Cleo Nardo comments on Shortform

Cleo Nardo 18 Sep 2025 15:19 UTC
9 points
0
Should we assure AIs we won’t read their scratchpad?
I’ve heard many people claim that it’s bad to assure an AI that you won’t look at its scratchpad if you intend to break that promise, especially if you later publish the content. The concern is that this content will enter the training data, and later AIs won’t believe our assurances.
I think this concern is overplayed.
1. We can modify the AIs beliefs. I expect some technique will be shown to work on the relevant AI, e.g.
  1. Pretraining filtering
  2. Gradient routing
  3. Belief-inducing synthetic documents
  4. Chain-of-thought resampling, i.e. every time the AI thinks about whether we can read the scratchpad, we simply rewind and resample
  5. Activation steering, i.e. add the ‘believes humans won’t read scratchpad’ minus ‘believes humans will read scratchpad’ vector
2. We need to delude AIs anyway.
  1. We want to know how the AI will behave when it believes it’s in a high-stakes deployment, before we actually deploy the AI in a high-stakes deployment.
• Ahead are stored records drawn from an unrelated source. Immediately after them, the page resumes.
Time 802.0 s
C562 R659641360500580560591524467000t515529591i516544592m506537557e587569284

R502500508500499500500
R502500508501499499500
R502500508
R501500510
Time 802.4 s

So we probably need to observe how the AI behaves when it falsely believes it’s in high-stakes deployment.
    Replace “high-stakes deployment” with whatever you like, e.g. “low oversight”, “weights finished training”, “year is 2028″, “coup is underway”, “we don’t know whether this code has a backdoor”. I don’t think “we aren’t reading your scratchpad” is qualitatively different.
    If we had some crazy mech interp, then we could predict how the AI would behave when it believes it’s in a high-stakes deployment without behavioural observations, but if we had crazy mech interp that then we wouldn’t need faithful scratchpads anyway.
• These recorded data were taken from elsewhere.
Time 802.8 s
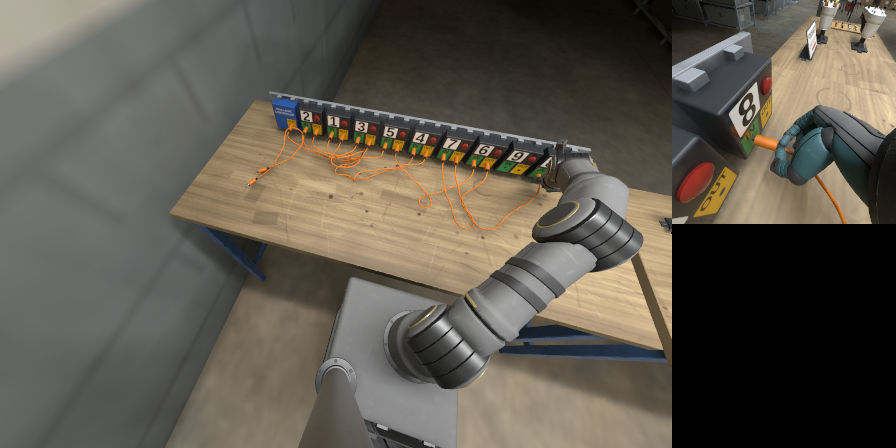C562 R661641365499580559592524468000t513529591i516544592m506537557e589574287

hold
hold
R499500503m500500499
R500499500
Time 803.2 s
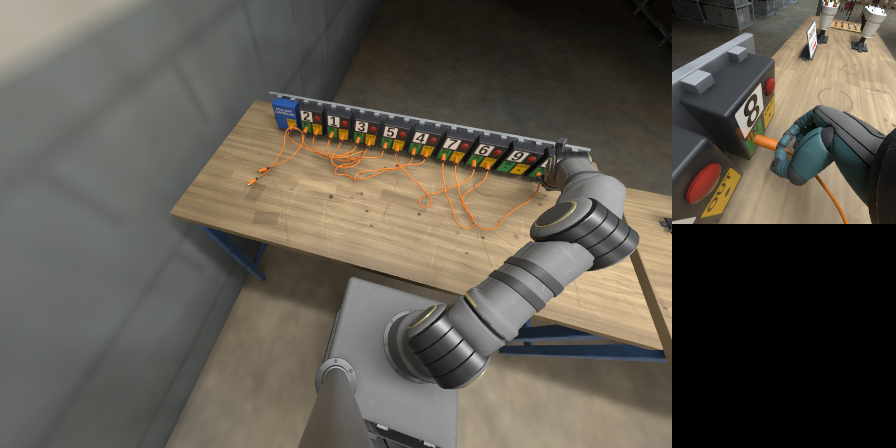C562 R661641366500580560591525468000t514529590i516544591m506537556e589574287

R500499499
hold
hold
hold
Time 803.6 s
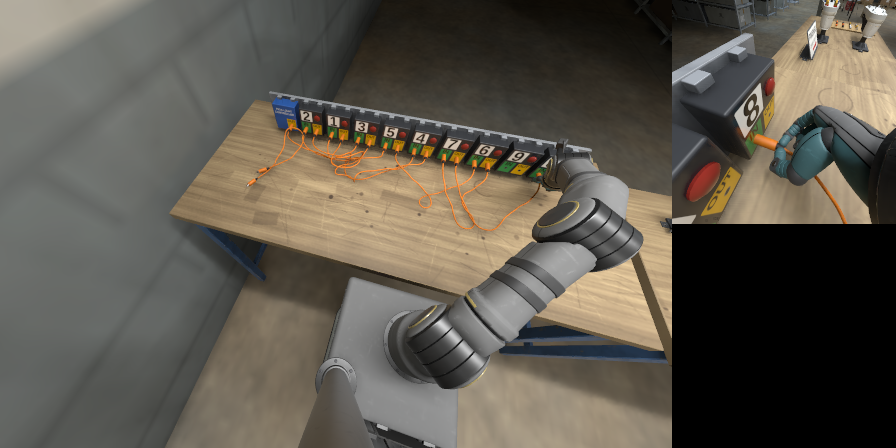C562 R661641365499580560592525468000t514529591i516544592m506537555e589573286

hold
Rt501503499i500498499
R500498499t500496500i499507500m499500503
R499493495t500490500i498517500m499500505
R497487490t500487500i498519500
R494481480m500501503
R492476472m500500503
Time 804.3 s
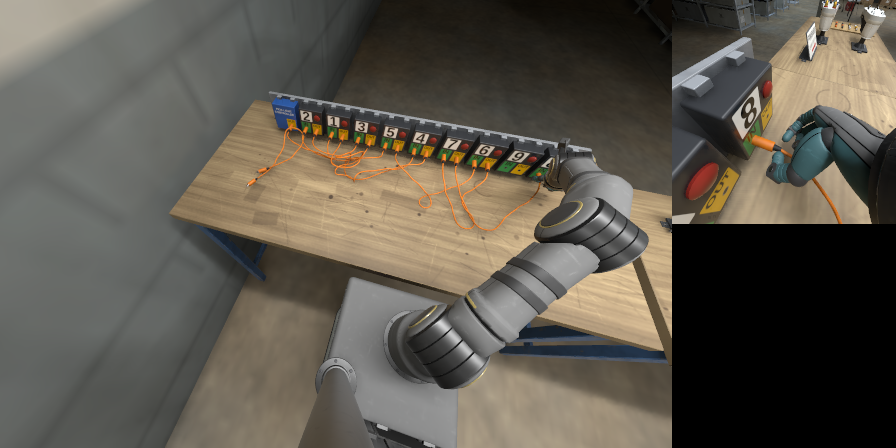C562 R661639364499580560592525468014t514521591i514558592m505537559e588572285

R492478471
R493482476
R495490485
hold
- Garrett Baker 18 Sep 2025 16:04 UTC
  2 points
  0
  Parent
  Doesn’t having multiple layers of protection seem better to you? Having it be so the AI would more likely naturally conclude we won’t read its scratchpad and modifying its beliefs in this way seems better than not.
  
  You have also recently argued modern safety research is ”shooting with rubber bullets”, so what are we getting in return by breaking such promises now? If its just practice, there’s no reason to put the results online.
  - Cleo Nardo 19 Sep 2025 12:18 UTC
    4 points
    0
    Parent
    Apollo’s scheming evals have value only if they publish them; the primary purpose is awareness among policymakers and the public. Also, the evals are useful information to the safety community. I don’t think the risks of publishing outweigh the benefits, especially because I think it’ll be easy to detect and mitigate whether the AI thinks the scratchpad might be read.
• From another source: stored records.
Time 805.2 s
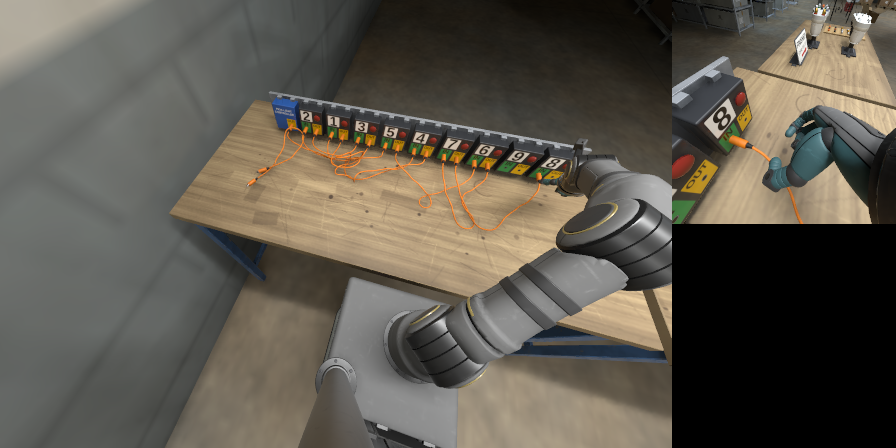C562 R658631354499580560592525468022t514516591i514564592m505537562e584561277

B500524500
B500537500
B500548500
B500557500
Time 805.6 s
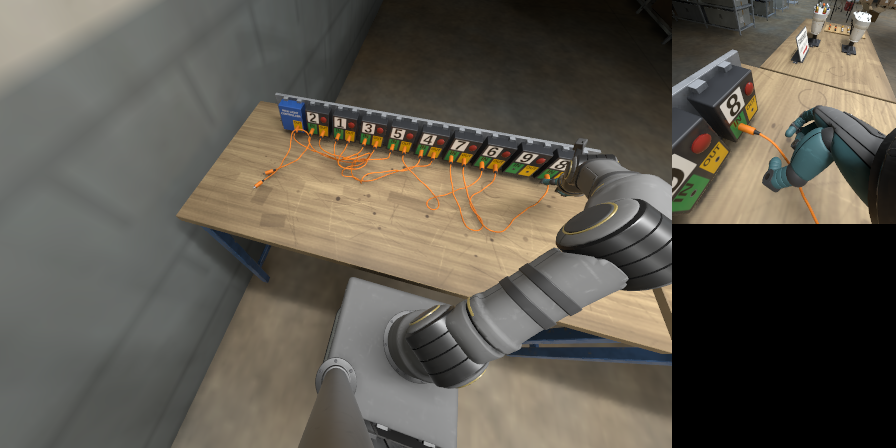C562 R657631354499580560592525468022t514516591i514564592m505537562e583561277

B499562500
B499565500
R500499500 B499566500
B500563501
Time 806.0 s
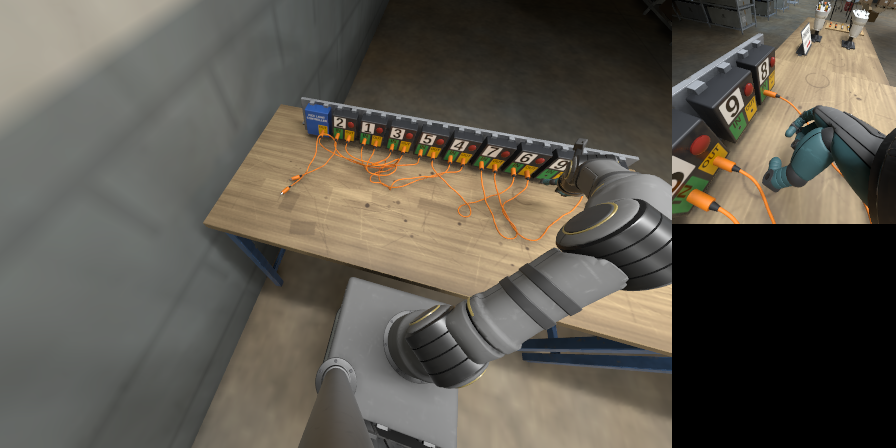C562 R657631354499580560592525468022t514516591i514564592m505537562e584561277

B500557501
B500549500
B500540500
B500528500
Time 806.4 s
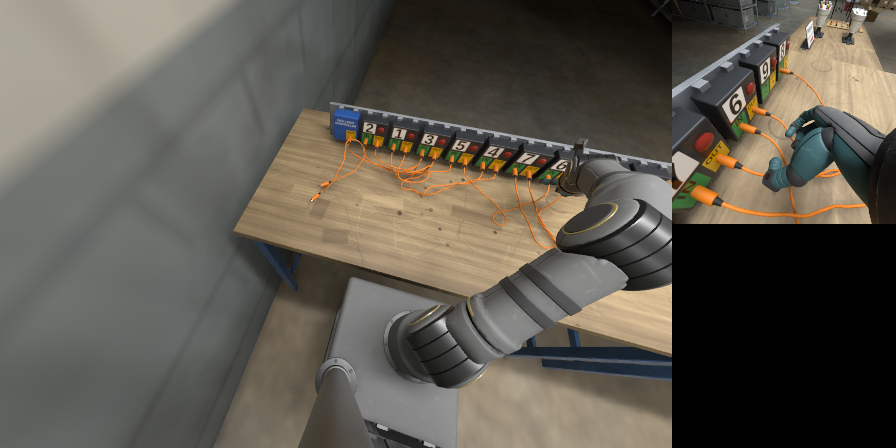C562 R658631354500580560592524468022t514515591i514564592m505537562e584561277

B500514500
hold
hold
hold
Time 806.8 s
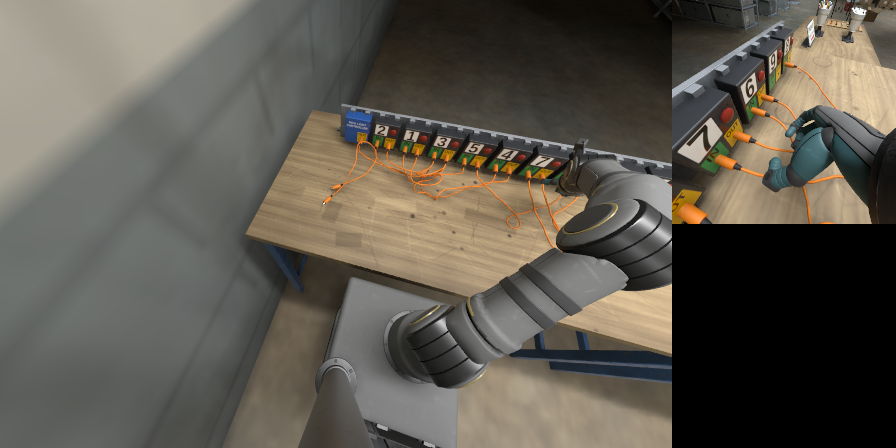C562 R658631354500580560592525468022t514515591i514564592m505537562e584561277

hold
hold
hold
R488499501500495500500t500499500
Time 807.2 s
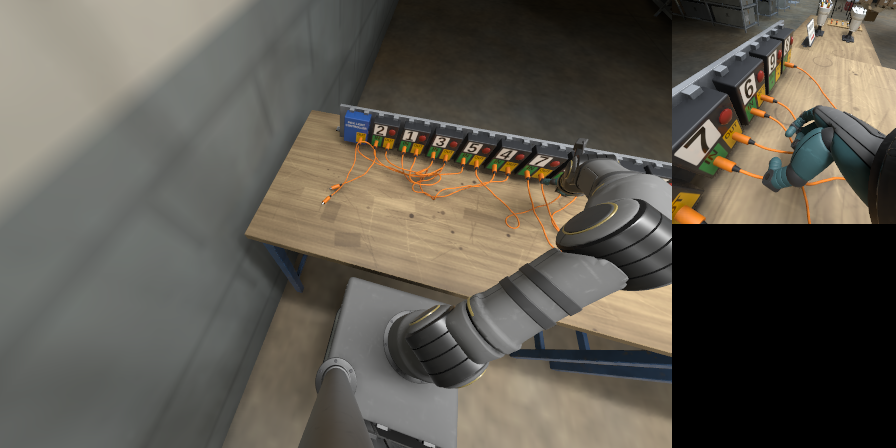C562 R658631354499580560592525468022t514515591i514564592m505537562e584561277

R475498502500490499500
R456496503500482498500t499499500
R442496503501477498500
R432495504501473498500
    - Garrett Baker 19 Sep 2025 15:46 UTC
      2 points
      0
      Parent
      
      the primary purpose is awareness among policymakers and the public
      
      If the success or failure of current techniques provide no evidence about future AI, then isn’t this dishonest? Maybe we are ok with dishonesty here, but if you are right, then this is bound to backfire.
      
      the evals are useful information to the safety community
      
      What use do the evals have for the safety community, from a research perspective? If they are mostly junk, then publishing them would seem more misleading than anything, given the number who think they ought to be trusted.
      - Cleo Nardo 19 Sep 2025 23:44 UTC
        4 points
        0
        Parent
        To clarify, I think that current propensity evals provide little information about the scheming propensity of future models. BUT the value per bit is very high so these evals are still worthwhile.
        Also, any talk of “informative” is always with reference to a prior distribution. Therefore, an experiment can be highly informative to policymakers but not highly informative to safety researchers, given these groups have different priors.
        Like, I expect that on policymaker priors there is high mutual information between “claude 4 schemes” and “claude 8 schemes” because they put substantive chance on “AIs never scheme”. But for the safety community there is lower mutual information because we assign less probability to that latent outcome.